Here, as usual it about my bf, we used to be friends then it finally turned to a r/ship as usual, so he used to help me in lots of things, he was sweet, he found me a job (I'm 19, finished school learning in Uni) but I did something that he hates the most, and finally his friend told him, in front of me, but he was quite, in a weird wayever(he stood there frozen as if he saw a ghost) he didn't shout at me, even though I wanted him too(he knows it), so then I would have asked forgiveness but he left the room with out a word, as if he didn't care.

Then he started being odd not the real him.

So as neighbor's we see eachother(we don't talkany more) everytime I think of forgiving him, I see his eyes they are deep red, like he has been biting himself up or fighting with someone, i see him smoking when he see sees me he hides, he comes late at night and sometimes he knocks our door, and when my parents open it, I act like I don't know him and his somedrank that accidentally knocked our door, its like nvr before and I'm getting scared for him and me too.

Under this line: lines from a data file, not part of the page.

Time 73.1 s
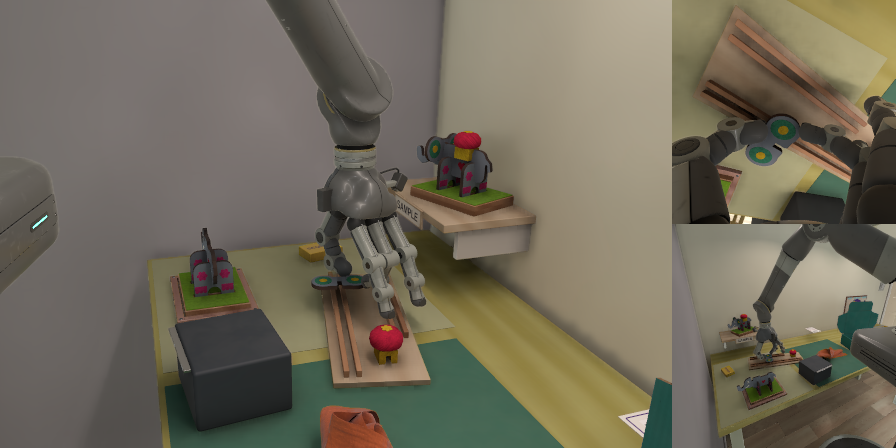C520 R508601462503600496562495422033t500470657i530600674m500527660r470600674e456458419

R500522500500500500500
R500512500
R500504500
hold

And I know that he stopped talking to his friends and family, he is out of everything, he deleted his telegram account and facebook, I don't know what's happening.

Last time I was with my friend (boy) I felt his eyes on my back, zore ayehut, he was looking at me keza he turned around.

Then next day my friend was avoiding me minamn in a weird way, he didn't talk, he was so silent, he avoided me after that.

So that was when I get really frightened.

I don't know what to do with him.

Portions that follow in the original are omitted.